Tuesday, July 19, 2011

Glorious Saint Anne – Iconography of Saint Anne, Day 3 – The Birth of Mary

Boccaccio Boccaccino, Birth of the Virgin
Italian, c.1514-1515
Cremona, Cathedral


Following the angel’s annunciation that they were to become parents at last and their joyful reunion at the Golden Gate, Joachim and Anne returned home where “Anne conceived and brought forth a daughter, and named her Mary.”1

The Birth of Mary is commemorated by the Church on September 8th.  Also known as the Birth of the Virgin, it was a popular subject in medieval and Renaissance art. In many ways its iconography resembles that of the birth of St. John the Baptist. It takes place in comfortable, even somewhat exalted, surroundings, for Joachim is represented as a man of substance. He has herds and flocks and, according to the Golden Legend, when he and Anne married they were sufficiently wealthy to be able to live on only one-third of their substance. The other two-thirds they divided as follows “one part was for the temple, that other they gave to the poor and pilgrims”.1




Among the artists who have pictured the birth of Mary were:


Pietro Cavallini, who was an older contemporary of Giotto, worked in both mosaic and fresco in Rome. His mosaics of the Life of the Virgin in Santa Maria in Trastevere represent the moment when the severe Byzantine style begins to change into a more lifelike and relaxed style. In this domestic scene, two maids work at bathing the baby in the foreground, while in the background, two more place food and drink on a draped bedside table for Anne, who reclines on an upholstered couch.

Cavallini, Birth of the Virgin
Italian Mosaic, c.1291
Rome, Church of Samta Maria in Trastevere

Giotto’s image, from the Arena Chapel, shows several activities associated with the birth. In the foreground, two maids finish cleaning and wrapping the baby. In the background, the swaddled Mary is presented by an attendant to her mother, who lies in a curtained bed. At the left of the scene a neighbor appears at the doorway, handing a gift to one of the maids.

Giotto, Birth of the Virgin
Italian, 1304-1306
Padua, Arena Chapel
                                                       
Like Giotto, his Sienese contemporary, Pietro Lorenzetti, set his vision of the birth of Mary in a sort of dissected building, so that we see interior and exterior at the same time. In Lorenzetti’s image we seem to see things from another interior room separated by columns from the main actions. The “columns” are actually the frames of the central panel and two wings of the triptych. The “room” containing the birth event fills the central panel and fills the right wing as well.

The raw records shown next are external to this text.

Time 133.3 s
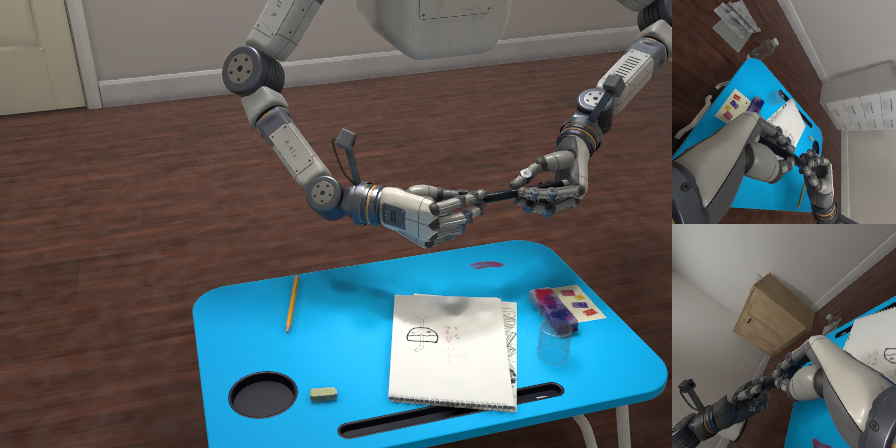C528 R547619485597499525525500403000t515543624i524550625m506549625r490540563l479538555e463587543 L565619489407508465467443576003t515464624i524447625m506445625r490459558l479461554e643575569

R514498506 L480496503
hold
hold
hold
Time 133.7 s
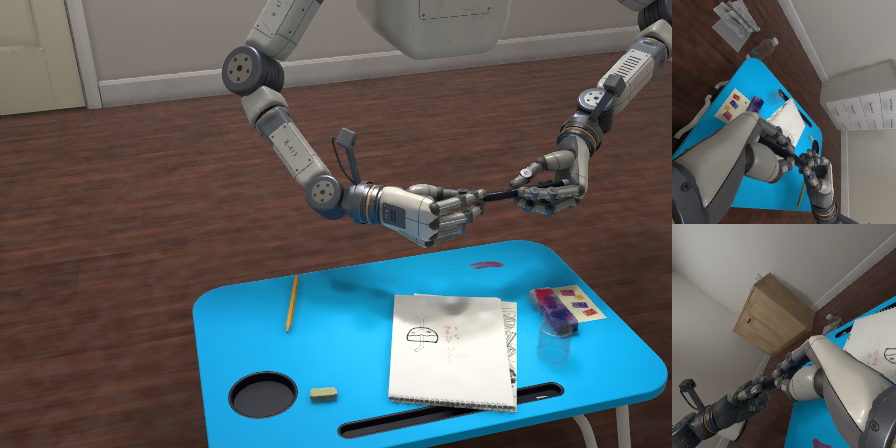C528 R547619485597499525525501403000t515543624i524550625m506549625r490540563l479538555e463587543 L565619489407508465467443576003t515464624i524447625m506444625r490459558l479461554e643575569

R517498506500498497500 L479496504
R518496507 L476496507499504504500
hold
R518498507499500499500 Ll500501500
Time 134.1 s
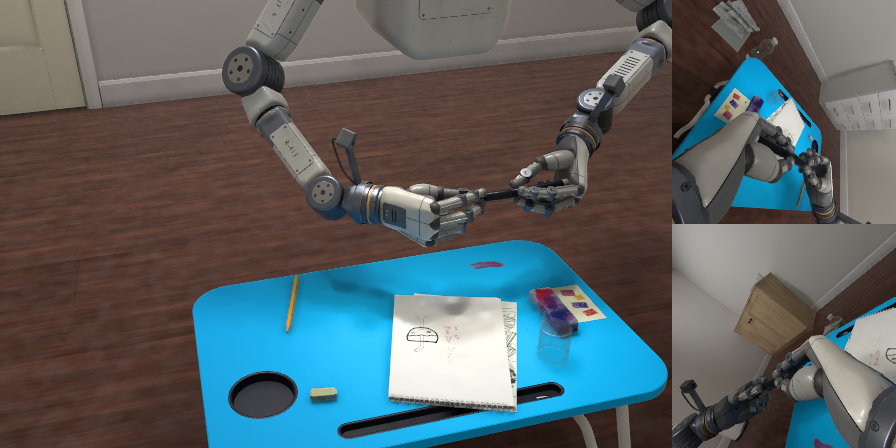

The bed on which Anne reclines extends into the right wing where two attendants and a portion of the visitor who talks to the new mother in the central panel are also seen. In the left wing Joachim, who is sitting on a bench with a visitor receives word that he has become a father.

Pietro Lorenzetti, Birth of the Virgin
Italian, c.1342
Siena, Museo dell'Opera del Duomo

In the 1430’s Paolo Uccello expanded on the theme of busy-ness surrounding the birth. Here, in the foreground, maids attend to the baby, while a group of elegantly clad visitors satisfy their curiosity. In the background, St. Anne is seen washing her hands in basin, while a maid pours water, and another maid brings a tray with carafes of water and wine and something to eat. At the left another maid, carrying two dishes, hurries down an outside staircase.
Pietro Uccello, Birth of the Virgin
Italian, , c.1435
Prato, Duomo

In the north of Italy, the Venetian, Michele Giambono, presents the scene in a replica of a Venetian palazzo and includes Joachim as an observer, along with servants and visitors.

Michele Giambono, Birth of the Virgin
Italian, 1431-1433
Venice, Basilica of San Marco, Muscoli Chapel


Fra Carnevale (now identified as Bartolomeo di Giovanni Corradini) expands the scene and its activities still further, in one of the panels formerly known as the Barberini Panels and now divided between the Metropolitan Museum of Art and the Boston Museum of Fine Arts.

In the Metropolitan panel the scene of the Birth of the Virgin takes place in what can only be described as a palace, presented in intricate detail and peopled by many figures: servants, elegant visitors, huntsmen. The principal figures of Mary and Anne are almost lost in the crowd!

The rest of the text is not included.